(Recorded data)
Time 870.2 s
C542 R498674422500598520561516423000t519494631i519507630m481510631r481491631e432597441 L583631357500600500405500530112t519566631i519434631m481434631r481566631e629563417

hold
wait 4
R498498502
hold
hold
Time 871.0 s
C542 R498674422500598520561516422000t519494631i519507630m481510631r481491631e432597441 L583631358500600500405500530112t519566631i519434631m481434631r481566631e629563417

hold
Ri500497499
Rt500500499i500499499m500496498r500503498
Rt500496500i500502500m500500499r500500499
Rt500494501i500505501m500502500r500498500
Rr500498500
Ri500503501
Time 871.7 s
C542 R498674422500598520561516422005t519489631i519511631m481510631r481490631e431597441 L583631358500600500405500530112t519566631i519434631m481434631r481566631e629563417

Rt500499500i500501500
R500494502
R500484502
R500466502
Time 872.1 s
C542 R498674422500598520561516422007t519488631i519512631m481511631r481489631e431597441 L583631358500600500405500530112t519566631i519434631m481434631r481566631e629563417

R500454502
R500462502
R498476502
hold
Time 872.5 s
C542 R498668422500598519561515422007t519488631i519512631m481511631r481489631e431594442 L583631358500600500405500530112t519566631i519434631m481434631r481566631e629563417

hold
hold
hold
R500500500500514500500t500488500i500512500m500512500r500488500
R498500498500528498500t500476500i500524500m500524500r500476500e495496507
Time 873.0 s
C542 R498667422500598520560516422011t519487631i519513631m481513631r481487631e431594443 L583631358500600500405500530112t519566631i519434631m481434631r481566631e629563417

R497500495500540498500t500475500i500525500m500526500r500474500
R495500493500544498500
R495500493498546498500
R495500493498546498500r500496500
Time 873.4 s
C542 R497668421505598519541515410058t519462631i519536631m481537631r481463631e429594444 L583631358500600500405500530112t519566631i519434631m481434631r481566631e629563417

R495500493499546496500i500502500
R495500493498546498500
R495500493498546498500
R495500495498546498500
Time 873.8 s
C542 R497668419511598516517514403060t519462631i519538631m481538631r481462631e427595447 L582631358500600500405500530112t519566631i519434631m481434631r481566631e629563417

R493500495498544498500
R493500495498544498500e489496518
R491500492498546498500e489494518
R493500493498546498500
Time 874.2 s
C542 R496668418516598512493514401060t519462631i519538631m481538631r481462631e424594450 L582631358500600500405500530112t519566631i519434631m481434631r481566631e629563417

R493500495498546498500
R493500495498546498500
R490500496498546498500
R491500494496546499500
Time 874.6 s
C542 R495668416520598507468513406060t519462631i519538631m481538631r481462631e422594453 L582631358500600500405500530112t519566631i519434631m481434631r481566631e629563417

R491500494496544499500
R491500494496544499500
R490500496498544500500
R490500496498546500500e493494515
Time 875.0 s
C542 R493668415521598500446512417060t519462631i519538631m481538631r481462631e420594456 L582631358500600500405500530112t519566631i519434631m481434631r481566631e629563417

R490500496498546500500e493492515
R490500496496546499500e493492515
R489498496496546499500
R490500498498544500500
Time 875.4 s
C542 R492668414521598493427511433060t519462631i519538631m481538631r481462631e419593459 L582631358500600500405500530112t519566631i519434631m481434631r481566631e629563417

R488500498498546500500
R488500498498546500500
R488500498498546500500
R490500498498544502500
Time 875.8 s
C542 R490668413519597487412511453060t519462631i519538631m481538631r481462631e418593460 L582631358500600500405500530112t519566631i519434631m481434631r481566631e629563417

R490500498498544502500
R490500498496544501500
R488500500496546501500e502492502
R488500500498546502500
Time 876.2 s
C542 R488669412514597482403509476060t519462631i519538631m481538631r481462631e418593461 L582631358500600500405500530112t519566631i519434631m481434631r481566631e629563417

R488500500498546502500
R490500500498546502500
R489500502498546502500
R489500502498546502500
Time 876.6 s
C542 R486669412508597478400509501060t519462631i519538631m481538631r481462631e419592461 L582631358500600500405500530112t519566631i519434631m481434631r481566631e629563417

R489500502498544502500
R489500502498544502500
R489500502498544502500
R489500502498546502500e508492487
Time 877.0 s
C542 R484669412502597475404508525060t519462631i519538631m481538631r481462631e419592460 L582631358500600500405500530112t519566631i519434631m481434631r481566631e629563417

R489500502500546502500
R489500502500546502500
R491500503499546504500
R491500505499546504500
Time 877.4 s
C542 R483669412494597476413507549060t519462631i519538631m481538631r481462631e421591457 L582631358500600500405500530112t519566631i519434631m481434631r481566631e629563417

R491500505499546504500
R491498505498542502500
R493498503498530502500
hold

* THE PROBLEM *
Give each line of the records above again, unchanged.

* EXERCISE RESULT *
Time 870.2 s
C542 R498674422500598520561516423000t519494631i519507630m481510631r481491631e432597441 L583631357500600500405500530112t519566631i519434631m481434631r481566631e629563417

hold
wait 4
R498498502
hold
hold
Time 871.0 s
C542 R498674422500598520561516422000t519494631i519507630m481510631r481491631e432597441 L583631358500600500405500530112t519566631i519434631m481434631r481566631e629563417

hold
Ri500497499
Rt500500499i500499499m500496498r500503498
Rt500496500i500502500m500500499r500500499
Rt500494501i500505501m500502500r500498500
Rr500498500
Ri500503501
Time 871.7 s
C542 R498674422500598520561516422005t519489631i519511631m481510631r481490631e431597441 L583631358500600500405500530112t519566631i519434631m481434631r481566631e629563417

Rt500499500i500501500
R500494502
R500484502
R500466502
Time 872.1 s
C542 R498674422500598520561516422007t519488631i519512631m481511631r481489631e431597441 L583631358500600500405500530112t519566631i519434631m481434631r481566631e629563417

R500454502
R500462502
R498476502
hold
Time 872.5 s
C542 R498668422500598519561515422007t519488631i519512631m481511631r481489631e431594442 L583631358500600500405500530112t519566631i519434631m481434631r481566631e629563417

hold
hold
hold
R500500500500514500500t500488500i500512500m500512500r500488500
R498500498500528498500t500476500i500524500m500524500r500476500e495496507
Time 873.0 s
C542 R498667422500598520560516422011t519487631i519513631m481513631r481487631e431594443 L583631358500600500405500530112t519566631i519434631m481434631r481566631e629563417

R497500495500540498500t500475500i500525500m500526500r500474500
R495500493500544498500
R495500493498546498500
R495500493498546498500r500496500
Time 873.4 s
C542 R497668421505598519541515410058t519462631i519536631m481537631r481463631e429594444 L583631358500600500405500530112t519566631i519434631m481434631r481566631e629563417

R495500493499546496500i500502500
R495500493498546498500
R495500493498546498500
R495500495498546498500
Time 873.8 s
C542 R497668419511598516517514403060t519462631i519538631m481538631r481462631e427595447 L582631358500600500405500530112t519566631i519434631m481434631r481566631e629563417

R493500495498544498500
R493500495498544498500e489496518
R491500492498546498500e489494518
R493500493498546498500
Time 874.2 s
C542 R496668418516598512493514401060t519462631i519538631m481538631r481462631e424594450 L582631358500600500405500530112t519566631i519434631m481434631r481566631e629563417

R493500495498546498500
R493500495498546498500
R490500496498546498500
R491500494496546499500
Time 874.6 s
C542 R495668416520598507468513406060t519462631i519538631m481538631r481462631e422594453 L582631358500600500405500530112t519566631i519434631m481434631r481566631e629563417

R491500494496544499500
R491500494496544499500
R490500496498544500500
R490500496498546500500e493494515
Time 875.0 s
C542 R493668415521598500446512417060t519462631i519538631m481538631r481462631e420594456 L582631358500600500405500530112t519566631i519434631m481434631r481566631e629563417

R490500496498546500500e493492515
R490500496496546499500e493492515
R489498496496546499500
R490500498498544500500
Time 875.4 s
C542 R492668414521598493427511433060t519462631i519538631m481538631r481462631e419593459 L582631358500600500405500530112t519566631i519434631m481434631r481566631e629563417

R488500498498546500500
R488500498498546500500
R488500498498546500500
R490500498498544502500
Time 875.8 s
C542 R490668413519597487412511453060t519462631i519538631m481538631r481462631e418593460 L582631358500600500405500530112t519566631i519434631m481434631r481566631e629563417

R490500498498544502500
R490500498496544501500
R488500500496546501500e502492502
R488500500498546502500
Time 876.2 s
C542 R488669412514597482403509476060t519462631i519538631m481538631r481462631e418593461 L582631358500600500405500530112t519566631i519434631m481434631r481566631e629563417

R488500500498546502500
R490500500498546502500
R489500502498546502500
R489500502498546502500
Time 876.6 s
C542 R486669412508597478400509501060t519462631i519538631m481538631r481462631e419592461 L582631358500600500405500530112t519566631i519434631m481434631r481566631e629563417

R489500502498544502500
R489500502498544502500
R489500502498544502500
R489500502498546502500e508492487
Time 877.0 s
C542 R484669412502597475404508525060t519462631i519538631m481538631r481462631e419592460 L582631358500600500405500530112t519566631i519434631m481434631r481566631e629563417

R489500502500546502500
R489500502500546502500
R491500503499546504500
R491500505499546504500
Time 877.4 s
C542 R483669412494597476413507549060t519462631i519538631m481538631r481462631e421591457 L582631358500600500405500530112t519566631i519434631m481434631r481566631e629563417

R491500505499546504500
R491498505498542502500
R493498503498530502500
hold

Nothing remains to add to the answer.